As Irving stands, without dispute, at the head of American classic humorists, so the precedence in the unclassical school must be conceded to Mark Twain. About him there is nothing classic, bookish, or conventional, any more than there is about a buffalo or a grizzly. His genius is characterized by the breadth, and ruggedness, and audacity of the West; and, wherever he was born, or wherever he may abide, the Great West claims him as her intellectual offspring. Artemus Ward, Doesticks, and Orpheus C. Kerr, who have been the favorite purveyors of mirth for the Eastern people, were timid navigators, who hugged the shore of plausibility, and would have trembled at the thought of launching out into the mid-ocean of wild, preposterous invention and sublime exaggeration, as Mark Twain does, in such episodes as Bemis' buffalo adventure, and "Riding the Avalanche," where, after picturing the unfortunate tourist as "riding into eternity on the back of a raging and tossing avalanche," he concludes with the remark, "This is all very well, but let us not be carried away by excitement, but ask calmly, how does this person feel about it in his cooler moments next day, with six or seven thousand feet of snow on the top of him?"
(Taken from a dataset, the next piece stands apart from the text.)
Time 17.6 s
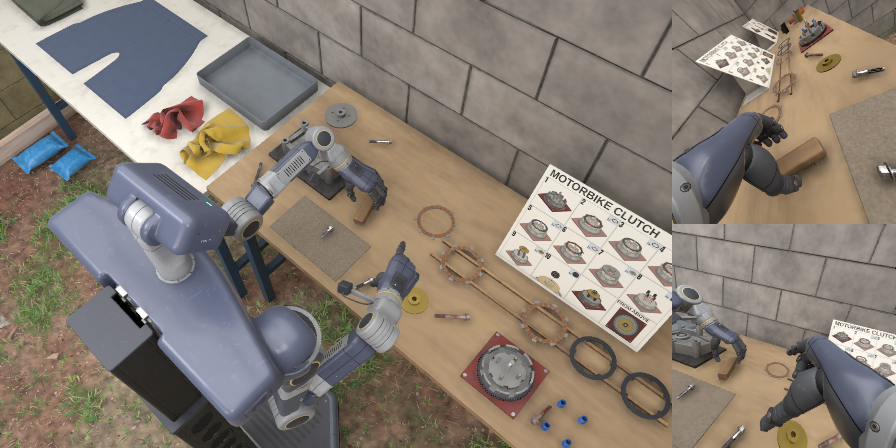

It would be a great misapprehension, however, to conceive of Roughing It as merely a book of grotesque humor and rollicking fun. It abounds in fresh description of natural scenery, some of which, especially in the overland stage-ride, are remarkably graphic and vigorous. The writer's talent for clear, impressive narrative, too, is illustrated in the chapters devoted to the terrible story of the desperado, Slade, which has as intense an interest as any thing in the wildest sensational novel of the day.

Of the three hundred wood-cuts that illustrate the volume we can say nothing complimentary, from an artistic point of view. But some of them are spirited, and many of them are suggestive. Crude as they are in design, and coarse in execution, they have afforded us much amusement; and the majority of readers would, we are sure, regret to dispense with them.